- Born: 30 May 1967 (age 59) Singanamala, Andhra Pradesh, India
- Awards: Shanti Swarup Bhatnagar Prize for Science and Technology
- Scientific career
- Fields: Mechanical Engineering.
- Doctoral advisor: Sridhar Kota

= G. K. Ananthasuresh =

Indian mechanical engineer and Professor (born 1967)

Gondi Kondaiah Ananthasuresh is an Indian mechanical engineer and Professor at the Department of Mechanical Engineering, Indian Institute of Science, Bengaluru, India. He is best known for his work in the areas of Topology optimization, Compliant mechanism and Micro-Electro-Mechanical Systems (MEMS).

He is currently serving as the Divisional Dean of Mechanical Science at Indian Institute of Science. He was formerly the chairman of Centre of Biosystems Sciences and Engineering (BSSE) and Mechanical Engineering (ME) at Indian Institute of Science.

He is the recipient of Shanti Swarup Bhatnagar Award in 2010 for Engineering Sciences.

==Biography==
Ananthasuresh did his B.Tech in Mechanical engineering from IIT Madras and obtained MS in Mechanical engineering from University of Toledo in the years 1989 and 1991, respectively.
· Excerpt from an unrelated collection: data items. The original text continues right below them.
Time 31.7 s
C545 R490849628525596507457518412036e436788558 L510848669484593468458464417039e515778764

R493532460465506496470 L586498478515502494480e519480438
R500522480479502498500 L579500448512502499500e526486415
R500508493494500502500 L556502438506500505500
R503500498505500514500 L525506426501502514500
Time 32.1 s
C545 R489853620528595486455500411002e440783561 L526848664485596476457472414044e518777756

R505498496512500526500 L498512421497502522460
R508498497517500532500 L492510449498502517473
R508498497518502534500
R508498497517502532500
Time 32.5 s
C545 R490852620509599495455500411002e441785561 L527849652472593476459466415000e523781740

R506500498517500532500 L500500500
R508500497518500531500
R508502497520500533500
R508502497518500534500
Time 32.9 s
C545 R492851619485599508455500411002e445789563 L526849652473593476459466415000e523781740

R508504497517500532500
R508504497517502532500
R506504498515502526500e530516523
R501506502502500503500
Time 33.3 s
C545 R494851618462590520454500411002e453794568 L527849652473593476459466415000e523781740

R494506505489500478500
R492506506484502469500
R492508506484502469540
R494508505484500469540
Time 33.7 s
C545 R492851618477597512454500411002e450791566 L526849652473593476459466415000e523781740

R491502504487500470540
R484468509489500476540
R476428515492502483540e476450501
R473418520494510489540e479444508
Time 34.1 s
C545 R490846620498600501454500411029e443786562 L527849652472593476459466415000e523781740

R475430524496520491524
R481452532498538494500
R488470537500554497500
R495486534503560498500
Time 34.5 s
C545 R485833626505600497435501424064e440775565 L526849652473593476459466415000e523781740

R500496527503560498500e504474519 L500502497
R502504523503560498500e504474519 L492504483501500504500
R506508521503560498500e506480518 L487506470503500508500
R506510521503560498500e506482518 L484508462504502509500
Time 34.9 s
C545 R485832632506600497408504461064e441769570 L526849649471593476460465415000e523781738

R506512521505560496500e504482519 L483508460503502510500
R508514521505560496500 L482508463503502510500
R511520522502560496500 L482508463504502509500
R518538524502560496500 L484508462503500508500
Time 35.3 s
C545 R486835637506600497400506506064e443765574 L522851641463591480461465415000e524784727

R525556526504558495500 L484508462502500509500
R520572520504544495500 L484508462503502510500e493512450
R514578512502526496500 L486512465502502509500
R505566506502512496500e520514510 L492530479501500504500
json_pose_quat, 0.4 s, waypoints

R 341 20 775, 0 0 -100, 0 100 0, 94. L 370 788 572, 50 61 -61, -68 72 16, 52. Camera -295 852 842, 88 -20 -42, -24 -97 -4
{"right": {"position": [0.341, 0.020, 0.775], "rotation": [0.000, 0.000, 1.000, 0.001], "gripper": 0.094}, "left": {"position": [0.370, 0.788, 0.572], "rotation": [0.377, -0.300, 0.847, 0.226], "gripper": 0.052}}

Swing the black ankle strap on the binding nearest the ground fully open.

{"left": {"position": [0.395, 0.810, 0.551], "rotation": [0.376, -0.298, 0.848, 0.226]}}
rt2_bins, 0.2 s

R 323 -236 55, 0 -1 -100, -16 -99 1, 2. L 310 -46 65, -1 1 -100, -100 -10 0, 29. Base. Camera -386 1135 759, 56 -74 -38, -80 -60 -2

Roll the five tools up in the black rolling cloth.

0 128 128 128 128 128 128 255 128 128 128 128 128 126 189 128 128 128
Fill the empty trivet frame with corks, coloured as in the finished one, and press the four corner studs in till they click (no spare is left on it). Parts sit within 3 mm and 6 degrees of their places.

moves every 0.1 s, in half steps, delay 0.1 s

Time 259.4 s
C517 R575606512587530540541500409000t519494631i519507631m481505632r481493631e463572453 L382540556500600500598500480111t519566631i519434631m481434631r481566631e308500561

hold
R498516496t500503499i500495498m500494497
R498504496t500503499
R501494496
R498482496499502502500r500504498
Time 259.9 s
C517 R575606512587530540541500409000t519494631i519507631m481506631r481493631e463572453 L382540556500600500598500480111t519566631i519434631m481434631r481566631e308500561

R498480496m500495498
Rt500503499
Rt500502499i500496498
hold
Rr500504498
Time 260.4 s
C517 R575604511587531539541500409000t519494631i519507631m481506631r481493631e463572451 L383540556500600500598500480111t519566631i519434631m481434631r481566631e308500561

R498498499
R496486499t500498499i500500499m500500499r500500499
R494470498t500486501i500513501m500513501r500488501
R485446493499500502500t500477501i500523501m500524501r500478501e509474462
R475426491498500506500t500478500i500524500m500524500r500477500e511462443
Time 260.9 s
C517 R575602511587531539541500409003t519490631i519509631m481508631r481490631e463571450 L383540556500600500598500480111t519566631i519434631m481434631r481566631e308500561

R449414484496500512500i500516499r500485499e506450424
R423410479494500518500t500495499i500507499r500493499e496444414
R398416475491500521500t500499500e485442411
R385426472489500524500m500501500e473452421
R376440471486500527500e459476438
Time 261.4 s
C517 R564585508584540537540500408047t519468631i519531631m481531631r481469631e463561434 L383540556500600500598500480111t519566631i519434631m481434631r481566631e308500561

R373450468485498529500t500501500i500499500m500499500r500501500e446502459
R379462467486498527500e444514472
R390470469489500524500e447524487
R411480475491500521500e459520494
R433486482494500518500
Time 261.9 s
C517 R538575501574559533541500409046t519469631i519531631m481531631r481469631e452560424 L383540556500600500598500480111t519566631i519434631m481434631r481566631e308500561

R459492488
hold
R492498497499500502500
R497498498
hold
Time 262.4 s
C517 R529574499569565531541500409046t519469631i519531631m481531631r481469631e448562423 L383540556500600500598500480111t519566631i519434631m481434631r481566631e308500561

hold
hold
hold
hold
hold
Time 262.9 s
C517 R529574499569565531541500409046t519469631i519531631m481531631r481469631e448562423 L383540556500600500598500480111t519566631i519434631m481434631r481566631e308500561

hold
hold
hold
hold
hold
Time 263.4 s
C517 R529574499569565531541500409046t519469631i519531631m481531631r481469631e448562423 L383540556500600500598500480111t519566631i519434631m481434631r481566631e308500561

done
He received his PhD degree in Mechanical engineering in 1994 from University of Michigan. He was a Post-doc at Massachusetts Institute of Technology. Before moving to India, he was faculty at University of Pennsylvania from 1996 to 2004.

Currently, he heads the Multidisciplinary and Multi-scale Device and Design Lab (M2D2) at Indian Institute of Science, Bengaluru. He has advised 18 PhD students and 30 master's students so far.